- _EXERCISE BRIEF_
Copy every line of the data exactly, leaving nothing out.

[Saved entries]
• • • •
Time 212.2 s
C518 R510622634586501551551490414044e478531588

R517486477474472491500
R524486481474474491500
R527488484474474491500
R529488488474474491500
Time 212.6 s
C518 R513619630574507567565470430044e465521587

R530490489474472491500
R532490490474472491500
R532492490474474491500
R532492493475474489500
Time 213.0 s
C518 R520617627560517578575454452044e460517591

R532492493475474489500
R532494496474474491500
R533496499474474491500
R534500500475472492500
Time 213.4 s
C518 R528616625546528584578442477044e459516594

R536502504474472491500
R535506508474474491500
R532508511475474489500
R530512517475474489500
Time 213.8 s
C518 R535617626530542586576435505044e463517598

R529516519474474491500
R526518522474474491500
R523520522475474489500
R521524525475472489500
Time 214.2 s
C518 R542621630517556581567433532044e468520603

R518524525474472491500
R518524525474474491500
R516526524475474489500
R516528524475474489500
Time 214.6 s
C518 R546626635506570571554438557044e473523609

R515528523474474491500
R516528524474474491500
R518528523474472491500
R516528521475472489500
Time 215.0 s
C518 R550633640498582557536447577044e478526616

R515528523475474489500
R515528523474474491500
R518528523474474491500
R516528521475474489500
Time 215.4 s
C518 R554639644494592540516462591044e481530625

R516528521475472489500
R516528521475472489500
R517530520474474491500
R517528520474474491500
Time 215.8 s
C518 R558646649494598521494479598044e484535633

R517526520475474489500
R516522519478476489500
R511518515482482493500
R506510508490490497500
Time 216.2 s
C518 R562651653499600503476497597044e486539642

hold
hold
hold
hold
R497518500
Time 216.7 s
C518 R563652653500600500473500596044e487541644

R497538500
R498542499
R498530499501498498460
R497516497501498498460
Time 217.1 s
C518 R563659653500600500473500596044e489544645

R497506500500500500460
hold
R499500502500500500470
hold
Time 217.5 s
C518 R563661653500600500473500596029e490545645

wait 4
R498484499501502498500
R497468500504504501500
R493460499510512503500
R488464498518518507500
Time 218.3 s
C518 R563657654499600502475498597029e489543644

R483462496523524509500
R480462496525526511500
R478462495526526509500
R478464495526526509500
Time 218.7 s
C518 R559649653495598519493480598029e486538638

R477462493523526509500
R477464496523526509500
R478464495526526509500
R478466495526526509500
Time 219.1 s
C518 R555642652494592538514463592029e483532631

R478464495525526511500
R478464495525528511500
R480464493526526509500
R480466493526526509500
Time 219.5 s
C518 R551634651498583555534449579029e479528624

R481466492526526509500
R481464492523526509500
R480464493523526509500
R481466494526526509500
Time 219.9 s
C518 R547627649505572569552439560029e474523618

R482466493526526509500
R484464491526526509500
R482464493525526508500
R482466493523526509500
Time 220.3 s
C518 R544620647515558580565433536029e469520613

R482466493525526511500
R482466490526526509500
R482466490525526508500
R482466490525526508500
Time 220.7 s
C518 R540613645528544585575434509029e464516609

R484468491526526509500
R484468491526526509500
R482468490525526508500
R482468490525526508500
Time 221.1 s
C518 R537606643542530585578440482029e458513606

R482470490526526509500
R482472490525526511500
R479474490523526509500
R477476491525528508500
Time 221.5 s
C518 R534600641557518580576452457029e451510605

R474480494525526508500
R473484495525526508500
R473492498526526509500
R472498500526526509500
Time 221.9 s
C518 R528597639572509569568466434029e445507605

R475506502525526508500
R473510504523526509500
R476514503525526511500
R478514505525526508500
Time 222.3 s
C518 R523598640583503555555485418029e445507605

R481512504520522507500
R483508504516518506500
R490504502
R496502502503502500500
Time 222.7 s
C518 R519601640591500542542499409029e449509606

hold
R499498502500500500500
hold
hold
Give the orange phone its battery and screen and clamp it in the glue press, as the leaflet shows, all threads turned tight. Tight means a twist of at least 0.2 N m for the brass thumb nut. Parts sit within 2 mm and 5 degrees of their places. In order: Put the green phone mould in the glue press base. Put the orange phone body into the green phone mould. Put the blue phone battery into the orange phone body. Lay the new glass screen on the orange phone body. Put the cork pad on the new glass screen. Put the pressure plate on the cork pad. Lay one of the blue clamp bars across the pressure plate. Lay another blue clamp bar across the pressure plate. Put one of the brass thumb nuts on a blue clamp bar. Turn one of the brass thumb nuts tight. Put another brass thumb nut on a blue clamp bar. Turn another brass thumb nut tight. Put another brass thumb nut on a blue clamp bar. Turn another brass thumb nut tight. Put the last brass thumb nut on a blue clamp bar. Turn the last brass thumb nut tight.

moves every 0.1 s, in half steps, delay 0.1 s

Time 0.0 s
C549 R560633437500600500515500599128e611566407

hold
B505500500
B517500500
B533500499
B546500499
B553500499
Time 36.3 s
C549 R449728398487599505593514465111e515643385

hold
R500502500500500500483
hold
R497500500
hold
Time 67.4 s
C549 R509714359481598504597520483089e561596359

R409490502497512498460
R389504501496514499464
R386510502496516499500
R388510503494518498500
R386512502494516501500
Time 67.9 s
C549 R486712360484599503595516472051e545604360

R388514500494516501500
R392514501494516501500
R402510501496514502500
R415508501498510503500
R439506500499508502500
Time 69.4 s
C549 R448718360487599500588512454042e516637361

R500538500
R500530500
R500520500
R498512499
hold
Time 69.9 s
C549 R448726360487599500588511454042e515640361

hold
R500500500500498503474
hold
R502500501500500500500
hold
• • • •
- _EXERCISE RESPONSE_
Time 212.2 s
C518 R510622634586501551551490414044e478531588

R517486477474472491500
R524486481474474491500
R527488484474474491500
R529488488474474491500
Time 212.6 s
C518 R513619630574507567565470430044e465521587

R530490489474472491500
R532490490474472491500
R532492490474474491500
R532492493475474489500
Time 213.0 s
C518 R520617627560517578575454452044e460517591

R532492493475474489500
R532494496474474491500
R533496499474474491500
R534500500475472492500
Time 213.4 s
C518 R528616625546528584578442477044e459516594

R536502504474472491500
R535506508474474491500
R532508511475474489500
R530512517475474489500
Time 213.8 s
C518 R535617626530542586576435505044e463517598

R529516519474474491500
R526518522474474491500
R523520522475474489500
R521524525475472489500
Time 214.2 s
C518 R542621630517556581567433532044e468520603

R518524525474472491500
R518524525474474491500
R516526524475474489500
R516528524475474489500
Time 214.6 s
C518 R546626635506570571554438557044e473523609

R515528523474474491500
R516528524474474491500
R518528523474472491500
R516528521475472489500
Time 215.0 s
C518 R550633640498582557536447577044e478526616

R515528523475474489500
R515528523474474491500
R518528523474474491500
R516528521475474489500
Time 215.4 s
C518 R554639644494592540516462591044e481530625

R516528521475472489500
R516528521475472489500
R517530520474474491500
R517528520474474491500
Time 215.8 s
C518 R558646649494598521494479598044e484535633

R517526520475474489500
R516522519478476489500
R511518515482482493500
R506510508490490497500
Time 216.2 s
C518 R562651653499600503476497597044e486539642

hold
hold
hold
hold
R497518500
Time 216.7 s
C518 R563652653500600500473500596044e487541644

R497538500
R498542499
R498530499501498498460
R497516497501498498460
Time 217.1 s
C518 R563659653500600500473500596044e489544645

R497506500500500500460
hold
R499500502500500500470
hold
Time 217.5 s
C518 R563661653500600500473500596029e490545645

wait 4
R498484499501502498500
R497468500504504501500
R493460499510512503500
R488464498518518507500
Time 218.3 s
C518 R563657654499600502475498597029e489543644

R483462496523524509500
R480462496525526511500
R478462495526526509500
R478464495526526509500
Time 218.7 s
C518 R559649653495598519493480598029e486538638

R477462493523526509500
R477464496523526509500
R478464495526526509500
R478466495526526509500
Time 219.1 s
C518 R555642652494592538514463592029e483532631

R478464495525526511500
R478464495525528511500
R480464493526526509500
R480466493526526509500
Time 219.5 s
C518 R551634651498583555534449579029e479528624

R481466492526526509500
R481464492523526509500
R480464493523526509500
R481466494526526509500
Time 219.9 s
C518 R547627649505572569552439560029e474523618

R482466493526526509500
R484464491526526509500
R482464493525526508500
R482466493523526509500
Time 220.3 s
C518 R544620647515558580565433536029e469520613

R482466493525526511500
R482466490526526509500
R482466490525526508500
R482466490525526508500
Time 220.7 s
C518 R540613645528544585575434509029e464516609

R484468491526526509500
R484468491526526509500
R482468490525526508500
R482468490525526508500
Time 221.1 s
C518 R537606643542530585578440482029e458513606

R482470490526526509500
R482472490525526511500
R479474490523526509500
R477476491525528508500
Time 221.5 s
C518 R534600641557518580576452457029e451510605

R474480494525526508500
R473484495525526508500
R473492498526526509500
R472498500526526509500
Time 221.9 s
C518 R528597639572509569568466434029e445507605

R475506502525526508500
R473510504523526509500
R476514503525526511500
R478514505525526508500
Time 222.3 s
C518 R523598640583503555555485418029e445507605

R481512504520522507500
R483508504516518506500
R490504502
R496502502503502500500
Time 222.7 s
C518 R519601640591500542542499409029e449509606

hold
R499498502500500500500
hold
hold
Give the orange phone its battery and screen and clamp it in the glue press, as the leaflet shows, all threads turned tight. Tight means a twist of at least 0.2 N m for the brass thumb nut. Parts sit within 2 mm and 5 degrees of their places. In order: Put the green phone mould in the glue press base. Put the orange phone body into the green phone mould. Put the blue phone battery into the orange phone body. Lay the new glass screen on the orange phone body. Put the cork pad on the new glass screen. Put the pressure plate on the cork pad. Lay one of the blue clamp bars across the pressure plate. Lay another blue clamp bar across the pressure plate. Put one of the brass thumb nuts on a blue clamp bar. Turn one of the brass thumb nuts tight. Put another brass thumb nut on a blue clamp bar. Turn another brass thumb nut tight. Put another brass thumb nut on a blue clamp bar. Turn another brass thumb nut tight. Put the last brass thumb nut on a blue clamp bar. Turn the last brass thumb nut tight.

moves every 0.1 s, in half steps, delay 0.1 s

Time 0.0 s
C549 R560633437500600500515500599128e611566407

hold
B505500500
B517500500
B533500499
B546500499
B553500499
Time 36.3 s
C549 R449728398487599505593514465111e515643385

hold
R500502500500500500483
hold
R497500500
hold
Time 67.4 s
C549 R509714359481598504597520483089e561596359

R409490502497512498460
R389504501496514499464
R386510502496516499500
R388510503494518498500
R386512502494516501500
Time 67.9 s
C549 R486712360484599503595516472051e545604360

R388514500494516501500
R392514501494516501500
R402510501496514502500
R415508501498510503500
R439506500499508502500
Time 69.4 s
C549 R448718360487599500588512454042e516637361

R500538500
R500530500
R500520500
R498512499
hold
Time 69.9 s
C549 R448726360487599500588511454042e515640361

hold
R500500500500498503474
hold
R502500501500500500500
hold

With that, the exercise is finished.